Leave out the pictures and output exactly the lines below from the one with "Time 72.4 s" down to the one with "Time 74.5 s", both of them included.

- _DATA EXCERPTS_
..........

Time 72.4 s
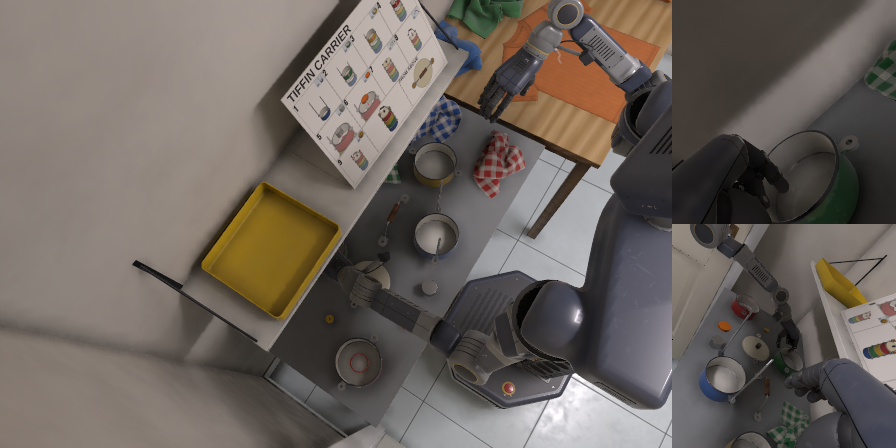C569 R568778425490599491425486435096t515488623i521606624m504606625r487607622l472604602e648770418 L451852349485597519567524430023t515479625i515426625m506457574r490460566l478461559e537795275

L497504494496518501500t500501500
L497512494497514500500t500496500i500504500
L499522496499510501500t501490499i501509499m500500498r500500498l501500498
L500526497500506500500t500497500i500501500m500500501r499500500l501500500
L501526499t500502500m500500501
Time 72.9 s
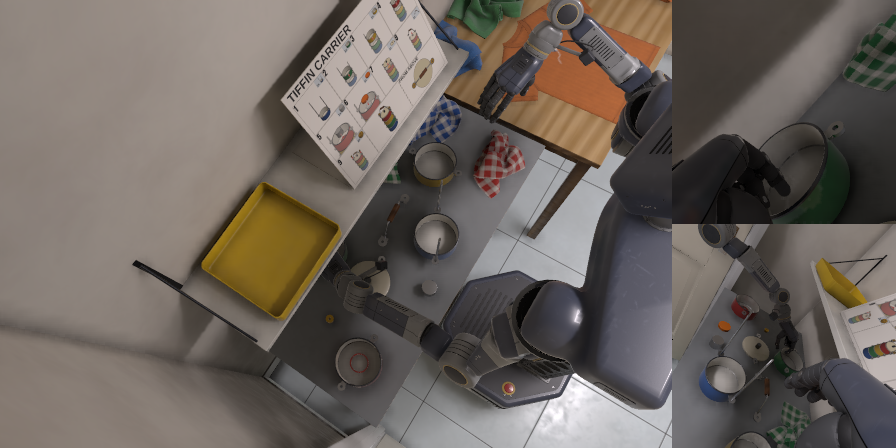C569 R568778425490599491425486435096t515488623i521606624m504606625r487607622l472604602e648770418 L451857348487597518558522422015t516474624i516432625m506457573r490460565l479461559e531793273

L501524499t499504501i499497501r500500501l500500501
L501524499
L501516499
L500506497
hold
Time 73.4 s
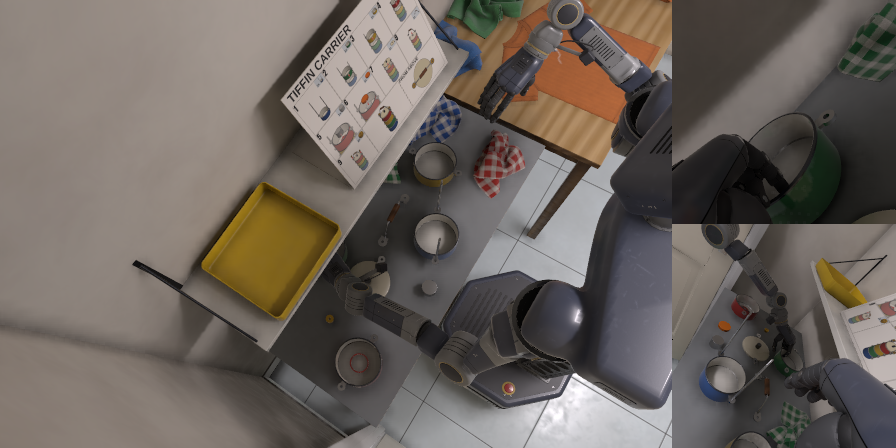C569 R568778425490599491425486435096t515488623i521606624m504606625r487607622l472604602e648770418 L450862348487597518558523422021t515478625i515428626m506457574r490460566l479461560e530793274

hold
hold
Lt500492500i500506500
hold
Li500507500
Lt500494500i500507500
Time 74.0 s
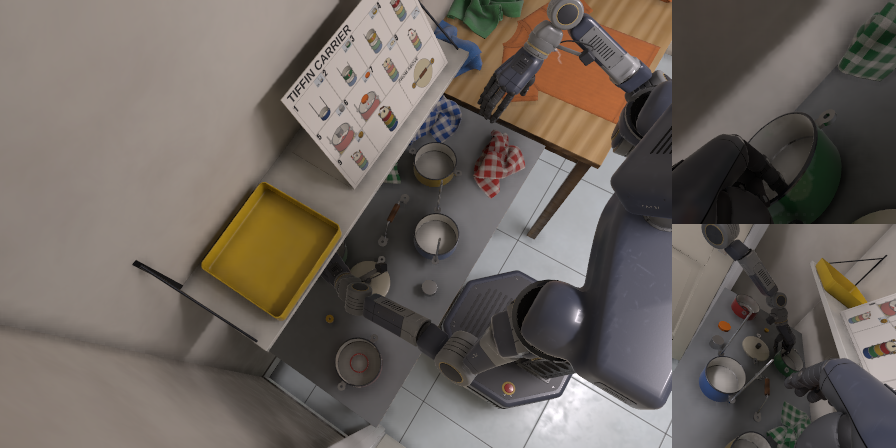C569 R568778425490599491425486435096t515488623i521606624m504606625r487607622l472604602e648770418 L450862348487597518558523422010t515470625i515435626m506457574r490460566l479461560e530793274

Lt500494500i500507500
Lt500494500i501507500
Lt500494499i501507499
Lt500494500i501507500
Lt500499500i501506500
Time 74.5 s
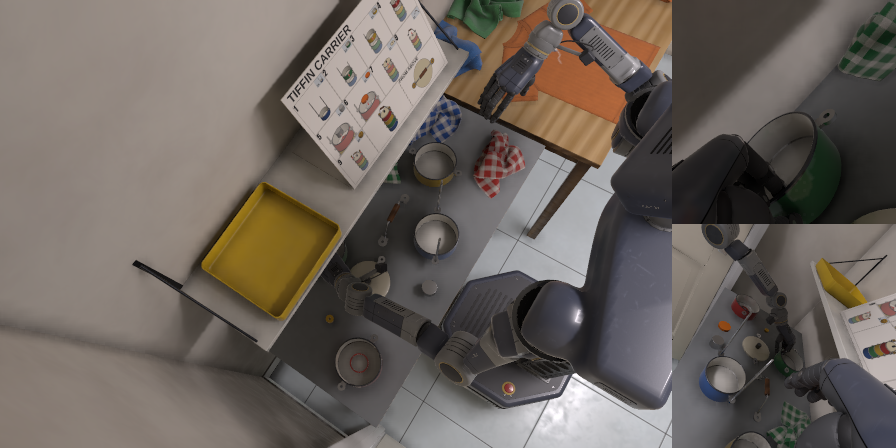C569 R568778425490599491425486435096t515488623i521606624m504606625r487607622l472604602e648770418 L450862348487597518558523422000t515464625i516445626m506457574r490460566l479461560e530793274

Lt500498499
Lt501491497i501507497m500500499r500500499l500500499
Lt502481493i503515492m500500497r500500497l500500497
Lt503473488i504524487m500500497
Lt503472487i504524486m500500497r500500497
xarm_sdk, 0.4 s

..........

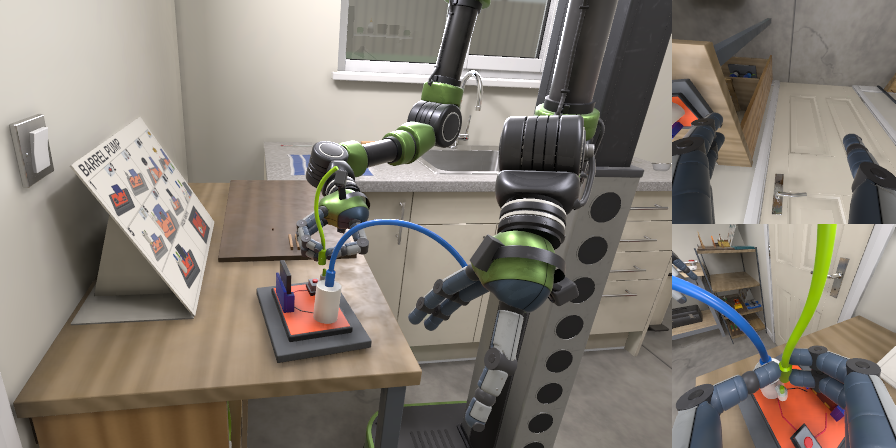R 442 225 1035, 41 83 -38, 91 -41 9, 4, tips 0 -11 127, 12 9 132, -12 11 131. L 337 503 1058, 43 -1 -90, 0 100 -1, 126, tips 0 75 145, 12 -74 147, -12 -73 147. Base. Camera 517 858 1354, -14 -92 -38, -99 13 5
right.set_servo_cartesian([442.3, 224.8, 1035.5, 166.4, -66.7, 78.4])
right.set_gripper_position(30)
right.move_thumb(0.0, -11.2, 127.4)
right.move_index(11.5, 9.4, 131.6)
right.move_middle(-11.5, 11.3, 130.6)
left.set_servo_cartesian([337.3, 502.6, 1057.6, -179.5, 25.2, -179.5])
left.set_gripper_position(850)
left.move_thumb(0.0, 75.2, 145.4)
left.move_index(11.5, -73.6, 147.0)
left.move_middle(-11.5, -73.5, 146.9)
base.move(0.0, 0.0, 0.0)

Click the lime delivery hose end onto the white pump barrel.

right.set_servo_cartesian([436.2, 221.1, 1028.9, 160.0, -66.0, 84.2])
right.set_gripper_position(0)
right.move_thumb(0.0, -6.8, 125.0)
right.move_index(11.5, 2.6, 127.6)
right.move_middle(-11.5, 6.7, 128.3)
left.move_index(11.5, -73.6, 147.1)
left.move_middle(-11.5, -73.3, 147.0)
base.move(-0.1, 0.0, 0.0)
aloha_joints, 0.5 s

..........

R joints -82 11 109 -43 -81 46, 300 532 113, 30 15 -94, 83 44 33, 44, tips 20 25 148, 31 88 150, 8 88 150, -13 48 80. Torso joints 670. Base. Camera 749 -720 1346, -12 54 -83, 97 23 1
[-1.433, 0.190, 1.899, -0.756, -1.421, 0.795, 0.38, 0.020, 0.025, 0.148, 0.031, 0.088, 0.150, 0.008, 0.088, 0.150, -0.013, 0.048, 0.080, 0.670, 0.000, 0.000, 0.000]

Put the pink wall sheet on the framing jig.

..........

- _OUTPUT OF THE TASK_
Time 72.4 s
C569 R568778425490599491425486435096t515488623i521606624m504606625r487607622l472604602e648770418 L451852349485597519567524430023t515479625i515426625m506457574r490460566l478461559e537795275

L497504494496518501500t500501500
L497512494497514500500t500496500i500504500
L499522496499510501500t501490499i501509499m500500498r500500498l501500498
L500526497500506500500t500497500i500501500m500500501r499500500l501500500
L501526499t500502500m500500501
Time 72.9 s
C569 R568778425490599491425486435096t515488623i521606624m504606625r487607622l472604602e648770418 L451857348487597518558522422015t516474624i516432625m506457573r490460565l479461559e531793273

L501524499t499504501i499497501r500500501l500500501
L501524499
L501516499
L500506497
hold
Time 73.4 s
C569 R568778425490599491425486435096t515488623i521606624m504606625r487607622l472604602e648770418 L450862348487597518558523422021t515478625i515428626m506457574r490460566l479461560e530793274

hold
hold
Lt500492500i500506500
hold
Li500507500
Lt500494500i500507500
Time 74.0 s
C569 R568778425490599491425486435096t515488623i521606624m504606625r487607622l472604602e648770418 L450862348487597518558523422010t515470625i515435626m506457574r490460566l479461560e530793274

Lt500494500i500507500
Lt500494500i501507500
Lt500494499i501507499
Lt500494500i501507500
Lt500499500i501506500
Time 74.5 s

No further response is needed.